Он обнюхал подушку со всех сторон, брезгливо держа ее на весу, перетряс тюфяк, напустив пыли на всю палату.
-- Им лишь бы в строй, лишь бы в строй выпихнуть,-- говорил Макарихин, кулаками разбивая комья ваты в тюфяке,-- годен, не годен-- в строй,
И вскоре уже ходил между койками, раздавал статьи, по которым каждого из них должны комиссовать.
-- Твоя-- одиннадцать бе,-- указал он пальцем на Третьякова.-Ограниченно годный первой степени, что в мирное время означает инвалид третьей группы.
"Сам ты инвалид ушибленный",-- подумал Третьяков, которому никто еще никогда этого обидного слова не говорил. И с этой минуты возненавидел Макарихина. А Старых, когда капитан вышел к сестрам что-то требовать для себя, сказал, глянув вслед:
-- Вполне может не успеть на войну. "Жизнь отдам за Родину, а на фронт не поеду..." Из таких.
И долго качал лысой своей головой, которая потому только сидела у него на плечах, а не сгнила в земле, что вовремя каска на ней оказалась.
За обедом Макарихин ел, дрожа челюстью, всхлипывал над горячим.
-- Воруют,-- говорил он, тяжело дыша.-- Половину воруют из котла. У нас в запасном полку устроили ревизию повару-- во, сколько за две недели наворовал! И смеется, мерзавец: "Я за две недели столько, а до меня по стольку-- за день..."
Байка была старая, всем известная, но Макарихин рассказывал ее как свою.
-- Вон у вас повар какой разморделый. Для начальства надо украсть? А для себя? А для семьи?

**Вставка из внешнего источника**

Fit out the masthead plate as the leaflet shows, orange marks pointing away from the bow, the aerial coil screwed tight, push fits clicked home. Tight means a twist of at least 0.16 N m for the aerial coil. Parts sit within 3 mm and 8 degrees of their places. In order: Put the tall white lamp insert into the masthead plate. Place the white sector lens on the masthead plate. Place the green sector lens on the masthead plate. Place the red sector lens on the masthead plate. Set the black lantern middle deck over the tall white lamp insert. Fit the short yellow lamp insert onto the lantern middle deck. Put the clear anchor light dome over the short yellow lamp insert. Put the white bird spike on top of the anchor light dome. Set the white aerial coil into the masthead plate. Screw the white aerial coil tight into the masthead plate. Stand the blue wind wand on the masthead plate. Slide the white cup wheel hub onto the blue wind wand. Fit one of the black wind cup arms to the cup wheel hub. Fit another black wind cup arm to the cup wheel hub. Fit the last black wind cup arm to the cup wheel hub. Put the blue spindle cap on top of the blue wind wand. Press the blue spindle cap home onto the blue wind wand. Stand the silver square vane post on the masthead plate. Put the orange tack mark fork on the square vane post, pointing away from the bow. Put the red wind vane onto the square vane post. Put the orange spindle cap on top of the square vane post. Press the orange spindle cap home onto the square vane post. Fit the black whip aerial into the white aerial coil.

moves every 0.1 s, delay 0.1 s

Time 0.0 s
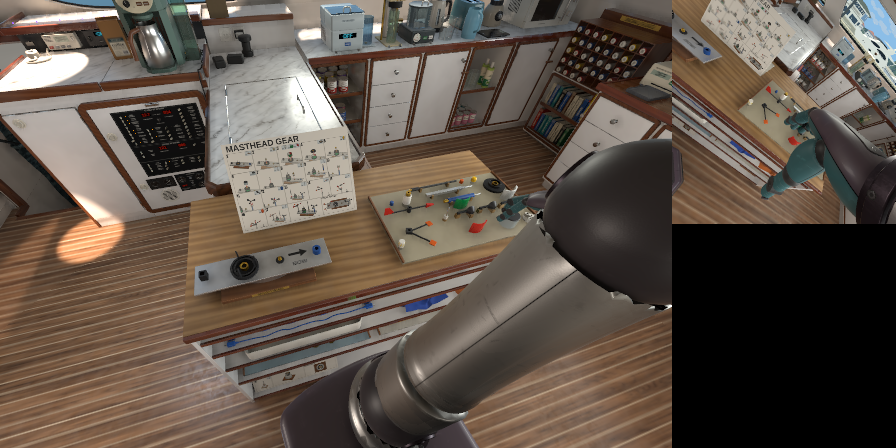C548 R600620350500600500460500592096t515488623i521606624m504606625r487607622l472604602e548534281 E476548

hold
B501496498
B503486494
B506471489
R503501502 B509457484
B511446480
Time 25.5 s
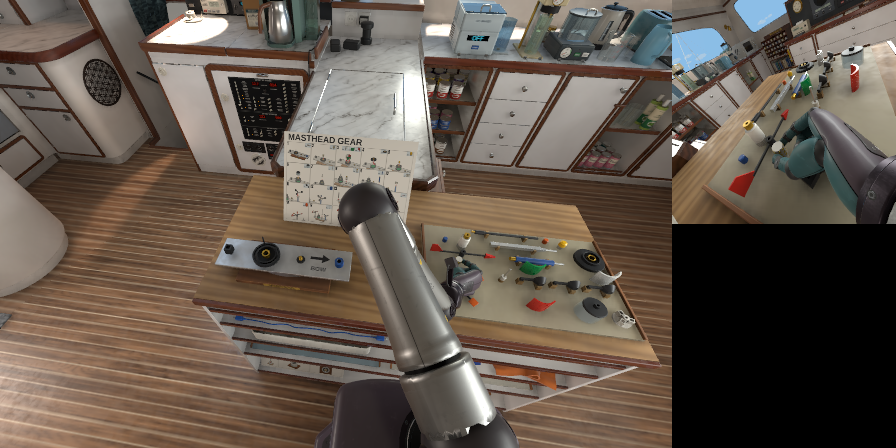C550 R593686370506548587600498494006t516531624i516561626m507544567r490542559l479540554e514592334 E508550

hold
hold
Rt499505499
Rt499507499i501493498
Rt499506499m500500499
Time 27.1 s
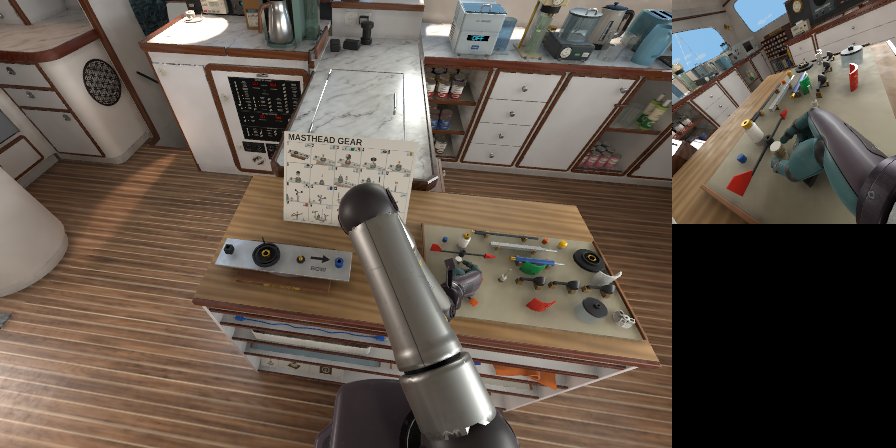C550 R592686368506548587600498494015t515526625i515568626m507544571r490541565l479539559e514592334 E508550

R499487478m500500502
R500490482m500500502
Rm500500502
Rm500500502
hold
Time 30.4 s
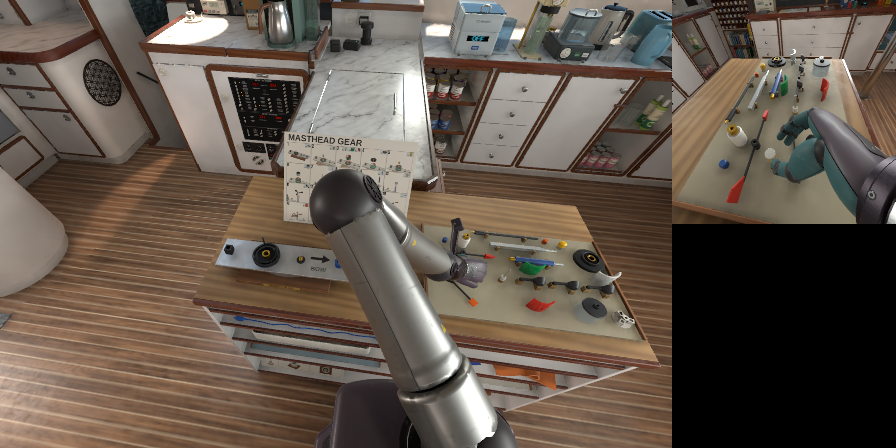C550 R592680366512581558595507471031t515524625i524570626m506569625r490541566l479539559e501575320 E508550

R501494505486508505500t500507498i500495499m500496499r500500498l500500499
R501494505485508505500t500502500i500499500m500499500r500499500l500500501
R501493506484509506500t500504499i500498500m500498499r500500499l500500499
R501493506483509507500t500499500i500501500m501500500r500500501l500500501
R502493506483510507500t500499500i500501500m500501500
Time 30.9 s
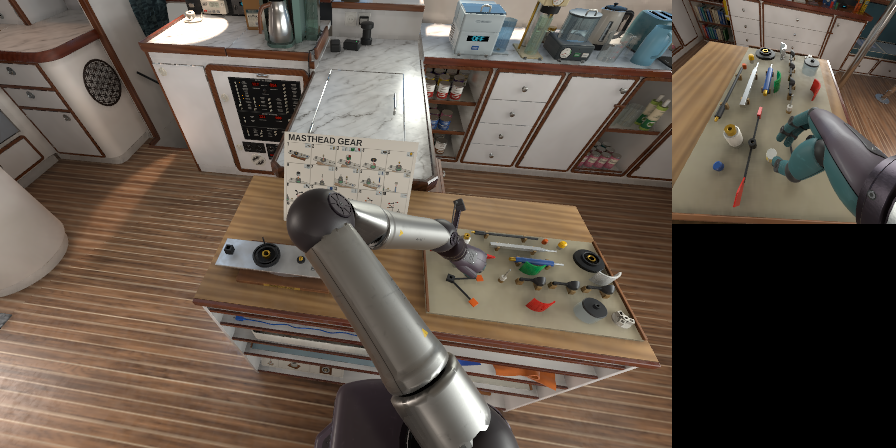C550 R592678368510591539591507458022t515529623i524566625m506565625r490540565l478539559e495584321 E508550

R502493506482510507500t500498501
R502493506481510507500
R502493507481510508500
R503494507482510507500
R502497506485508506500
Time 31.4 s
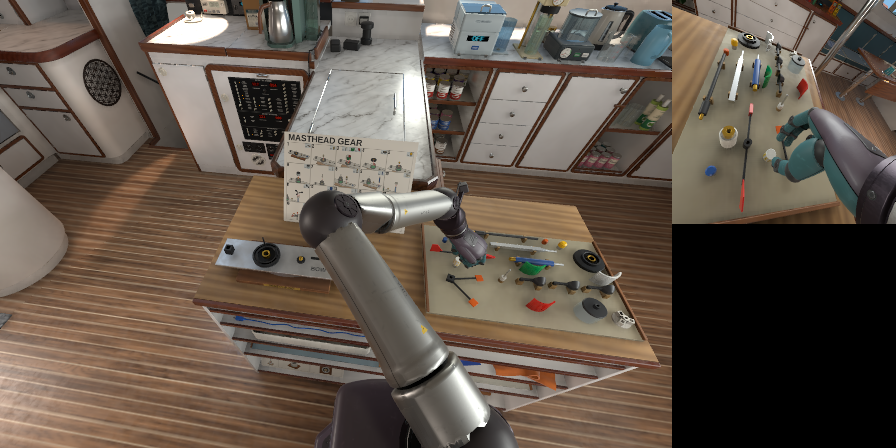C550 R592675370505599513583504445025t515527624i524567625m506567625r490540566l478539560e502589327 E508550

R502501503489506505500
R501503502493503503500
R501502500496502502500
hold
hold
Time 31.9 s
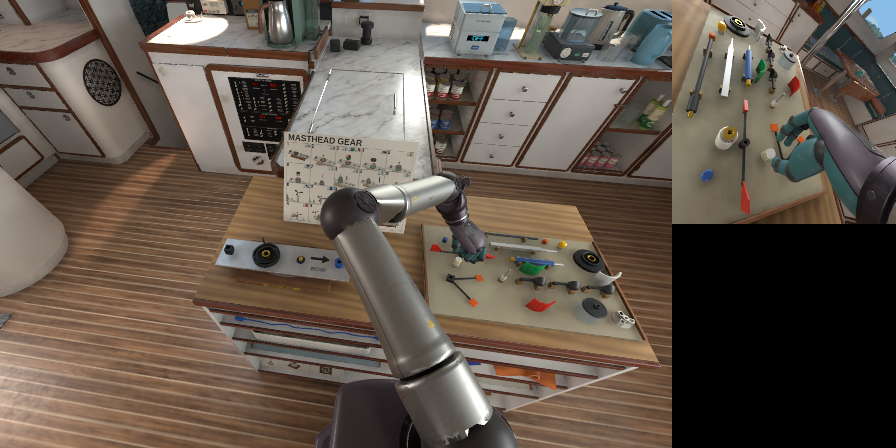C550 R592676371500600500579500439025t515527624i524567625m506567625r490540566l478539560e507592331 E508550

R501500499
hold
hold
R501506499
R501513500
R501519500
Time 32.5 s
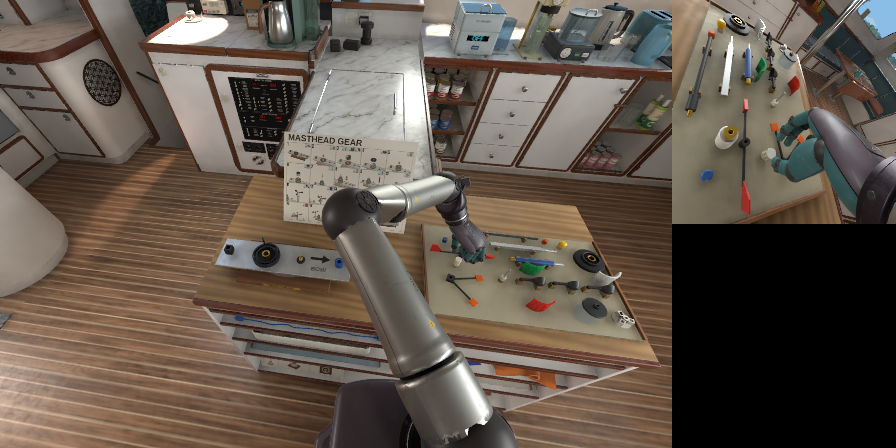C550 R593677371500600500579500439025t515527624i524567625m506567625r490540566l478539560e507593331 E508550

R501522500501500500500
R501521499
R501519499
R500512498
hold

-- Слушай, Макарихин,-- позвал его Китенев. Тот поднял от миски замутненные едой глаза.-- У тебя как, на ногах не отразилось?
-- Не понял.
-- Пешком ходишь нормально?
-- Если не на далекие расстояния... Вообще-то у меня, конечно, плоскостопие-- раз, варикозное расширение -- два...
-- На близкие.
-- На близкие?-- Макарихин взял себя за колено, пристукнул ногой об пол.-- На близкие могу.
-- Тогда иди ты...-- И Китенев кратко и четко послал его "на близкое расстояние". Предупредил: -- И не задерживайся!
Макарихин оглядел всех, молча взял свой хлеб, взял миску и отсел отдельно к себе на кровать.
-- Соскучитесь вы здесь без меня,-- говорил Китенев дня через два, явившись в палату в полном боевом, в наплечных ремнях, в сапогах. Выписывался он из госпиталя не утром, как обычно, и не днем даже, а под вечер, чтобы последнюю ночку здесь, в городе, переночевать. И у Тамары Горб все в этот день валилось из рук. Она то плакать принималась, то глядела на всех мокрыми сияющими глазами: к ней уходил он прощаться.
Теперь оставалось их трое из прежней палаты: Атра-ковский, Старых и Третьяков. И еще Аветисян своим стал за это время, хоть по-прежнему слышно его не было. Все трое они чувствовали себя здесь недолгими гостями, подходил их срок.